For 1969 the series was renamed to the SCCA Continental Championship, with the Formula A cars now contesting a separate feature race at each championship event and the Formula B & C cars competing in their own race for separate points. The championship received substantial sponsorship from L&M Cigarettes for 1970. Increased support from L&M saw the championship renamed to become the SCCA L&M Continental 5000 Championship for 1971, the 5000 component of the name chosen to give the 5 liter formula greater international recognition. As of 1972, the Formula A regulations still permitted both 5000cc restricted and 3000cc unrestricted engines. Sponsorship by the L&M cigarette brand was not carried forward from the 1973 championship.

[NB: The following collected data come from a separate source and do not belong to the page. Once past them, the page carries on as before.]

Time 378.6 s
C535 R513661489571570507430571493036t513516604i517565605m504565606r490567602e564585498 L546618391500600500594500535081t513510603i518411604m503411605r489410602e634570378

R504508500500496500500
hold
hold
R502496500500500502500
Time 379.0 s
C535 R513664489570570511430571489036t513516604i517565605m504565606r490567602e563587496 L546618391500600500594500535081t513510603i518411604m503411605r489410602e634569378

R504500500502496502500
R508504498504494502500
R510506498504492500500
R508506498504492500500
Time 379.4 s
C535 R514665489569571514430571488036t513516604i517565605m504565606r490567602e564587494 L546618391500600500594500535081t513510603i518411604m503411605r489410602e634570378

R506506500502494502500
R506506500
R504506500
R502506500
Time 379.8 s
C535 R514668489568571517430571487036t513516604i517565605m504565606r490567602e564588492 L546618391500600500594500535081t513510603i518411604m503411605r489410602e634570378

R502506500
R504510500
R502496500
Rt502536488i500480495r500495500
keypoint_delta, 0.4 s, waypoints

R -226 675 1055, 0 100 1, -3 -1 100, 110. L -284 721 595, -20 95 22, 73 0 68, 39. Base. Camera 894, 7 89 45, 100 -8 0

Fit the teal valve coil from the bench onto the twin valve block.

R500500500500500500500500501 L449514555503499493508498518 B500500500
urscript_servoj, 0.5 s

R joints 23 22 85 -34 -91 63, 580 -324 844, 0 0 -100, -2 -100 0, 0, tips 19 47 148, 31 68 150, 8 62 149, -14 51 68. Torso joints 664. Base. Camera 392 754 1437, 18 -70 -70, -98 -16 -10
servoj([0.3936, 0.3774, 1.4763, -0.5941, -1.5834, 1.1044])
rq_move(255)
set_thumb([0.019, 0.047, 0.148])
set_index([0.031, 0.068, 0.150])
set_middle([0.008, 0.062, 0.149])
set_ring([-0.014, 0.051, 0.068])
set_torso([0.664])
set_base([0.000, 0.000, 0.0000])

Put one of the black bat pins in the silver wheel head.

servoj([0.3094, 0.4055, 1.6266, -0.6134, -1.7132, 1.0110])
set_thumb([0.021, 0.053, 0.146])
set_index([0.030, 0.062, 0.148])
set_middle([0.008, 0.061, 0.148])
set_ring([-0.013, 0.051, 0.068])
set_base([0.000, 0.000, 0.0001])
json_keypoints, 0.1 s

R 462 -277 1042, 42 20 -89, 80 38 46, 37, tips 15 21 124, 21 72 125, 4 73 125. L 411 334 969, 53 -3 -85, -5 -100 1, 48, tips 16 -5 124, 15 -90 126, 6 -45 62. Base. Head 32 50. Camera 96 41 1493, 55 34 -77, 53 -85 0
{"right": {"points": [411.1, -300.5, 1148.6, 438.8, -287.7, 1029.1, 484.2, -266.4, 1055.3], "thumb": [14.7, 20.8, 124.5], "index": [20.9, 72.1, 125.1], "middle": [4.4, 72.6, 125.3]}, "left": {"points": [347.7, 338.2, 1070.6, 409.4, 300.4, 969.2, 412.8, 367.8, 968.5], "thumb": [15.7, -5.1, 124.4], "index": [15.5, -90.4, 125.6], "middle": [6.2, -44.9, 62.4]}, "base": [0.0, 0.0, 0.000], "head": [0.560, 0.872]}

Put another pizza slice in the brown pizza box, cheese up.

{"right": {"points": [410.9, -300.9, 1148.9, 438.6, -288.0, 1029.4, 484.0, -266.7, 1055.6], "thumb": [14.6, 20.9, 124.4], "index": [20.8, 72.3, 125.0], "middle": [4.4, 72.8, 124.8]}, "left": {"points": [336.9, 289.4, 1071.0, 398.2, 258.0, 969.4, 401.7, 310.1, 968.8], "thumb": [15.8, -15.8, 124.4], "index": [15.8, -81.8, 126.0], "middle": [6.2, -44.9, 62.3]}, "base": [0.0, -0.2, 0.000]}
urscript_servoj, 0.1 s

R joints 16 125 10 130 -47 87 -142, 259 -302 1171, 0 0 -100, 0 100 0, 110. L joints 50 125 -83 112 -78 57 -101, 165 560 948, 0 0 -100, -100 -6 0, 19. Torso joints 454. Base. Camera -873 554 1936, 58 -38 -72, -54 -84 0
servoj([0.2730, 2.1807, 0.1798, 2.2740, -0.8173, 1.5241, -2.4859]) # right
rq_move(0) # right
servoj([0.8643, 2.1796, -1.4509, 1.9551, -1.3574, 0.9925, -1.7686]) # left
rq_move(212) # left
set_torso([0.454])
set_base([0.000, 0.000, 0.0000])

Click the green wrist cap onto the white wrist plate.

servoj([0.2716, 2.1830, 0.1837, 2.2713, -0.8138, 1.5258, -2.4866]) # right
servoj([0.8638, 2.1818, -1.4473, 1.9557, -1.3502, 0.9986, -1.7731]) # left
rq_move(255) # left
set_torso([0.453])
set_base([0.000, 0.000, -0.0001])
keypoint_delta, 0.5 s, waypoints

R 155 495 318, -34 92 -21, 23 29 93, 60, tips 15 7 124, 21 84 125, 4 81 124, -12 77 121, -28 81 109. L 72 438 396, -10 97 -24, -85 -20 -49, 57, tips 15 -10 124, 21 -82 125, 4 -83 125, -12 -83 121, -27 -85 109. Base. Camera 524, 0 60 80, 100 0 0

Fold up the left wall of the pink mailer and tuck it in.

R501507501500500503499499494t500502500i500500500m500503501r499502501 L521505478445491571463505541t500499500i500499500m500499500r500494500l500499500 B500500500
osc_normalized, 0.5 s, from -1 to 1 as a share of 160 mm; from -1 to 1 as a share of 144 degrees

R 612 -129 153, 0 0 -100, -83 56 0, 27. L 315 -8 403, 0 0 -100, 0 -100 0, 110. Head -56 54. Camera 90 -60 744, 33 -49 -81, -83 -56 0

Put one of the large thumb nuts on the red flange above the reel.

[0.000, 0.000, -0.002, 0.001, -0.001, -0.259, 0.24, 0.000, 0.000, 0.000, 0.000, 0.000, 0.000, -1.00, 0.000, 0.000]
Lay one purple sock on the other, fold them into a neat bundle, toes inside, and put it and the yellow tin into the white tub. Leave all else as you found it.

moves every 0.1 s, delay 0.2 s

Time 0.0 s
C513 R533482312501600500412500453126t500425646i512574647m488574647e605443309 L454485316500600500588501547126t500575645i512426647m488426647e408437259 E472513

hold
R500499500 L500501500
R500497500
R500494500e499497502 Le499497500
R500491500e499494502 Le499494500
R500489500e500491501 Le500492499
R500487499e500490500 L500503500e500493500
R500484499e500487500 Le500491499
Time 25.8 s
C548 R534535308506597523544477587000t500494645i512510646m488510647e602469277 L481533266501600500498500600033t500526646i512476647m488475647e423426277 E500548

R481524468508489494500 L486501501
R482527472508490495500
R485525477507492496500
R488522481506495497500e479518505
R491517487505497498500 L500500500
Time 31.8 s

An agreement was reached between the SCCA and the United States Auto Club (USAC) to jointly sanction the championship from 1974. The championship was renamed to the SCCA/USAC Formula 5000 Championship and was now open to both SCCA Formula 5000 cars and USAC Championship Division cars. The latter could be powered by supercharged engines of up to 2650cc, non- supercharged overhead camshaft engines of up to 4,200cc or production, non- supercharged, non-overhead camshaft engines of up to 5,250cc.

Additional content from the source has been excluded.